Waka MPR Minta Publik Tenang Soal Stok BBM: Pasokan Timur Tengah Hanya 20 Persen
Wakil Ketua MPR RI meminta masyarakat Indonesia untuk tidak panik menghadapi isu kelangkaan bahan bakar minyak (BBM) akibat eskalasi konflik di wilayah Timur Tengah. Berdasarkan laporan detikcom, pemerintah memastikan bahwa ketahanan energi nasional masih berada dalam level aman.
Dalam keterangannya, pimpinan MPR tersebut menjelaskan bahwa ketergantungan Indonesia terhadap impor minyak mentah dari kawasan Timur Tengah saat ini hanya berkisar di angka 20 persen.
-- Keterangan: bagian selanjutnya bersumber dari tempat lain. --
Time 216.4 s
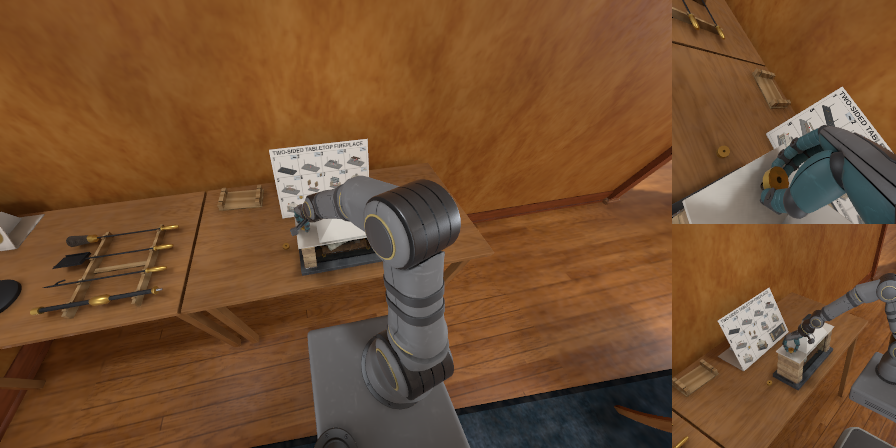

Sebagian besar pasokan energi nasional telah didiversifikasi dari sumber domestik dan mitra dagang di kawasan lain.
STATISTIK KETAHANAN ENERGI NASIONAL (MARET 2026)
| Sumber Pasokan | Kontribusi & Status Keamanan |
|---|---|
| Impor Timur Tengah | Menyumbang sekitar 20% dari total kebutuhan; terdampak risiko geopolitik namun terkendali. |
| Pasokan Domestik | Optimalisasi produksi hulu migas nasional menjadi prioritas utama mitigasi. |
| Cadangan Nasional | Stok BBM Pertamina dipastikan cukup untuk memenuhi kebutuhan hingga 20-30 hari ke depan. |
Pemerintah juga menghimbau agar masyarakat tidak melakukan tindakan panic buying yang justru dapat memicu gangguan distribusi di lapangan. Upaya diplomasi energi terus dilakukan untuk memastikan stabilitas harga dan ketersediaan pasokan energi bagi industri maupun rumah tangga tetap terjaga di tengah ketidakpastian global.
Strategi diversifikasi energi melalui pemanfaatan energi baru terbarukan (EBT) dan peningkatan penggunaan bahan bakar nabati juga ditekankan sebagai langkah jangka panjang untuk mengurangi ketergantungan pada fluktuasi pasar minyak dunia. MPR mendorong pengawasan ketat terhadap distribusi BBM bersubsidi agar tepat sasaran selama periode krusial ini.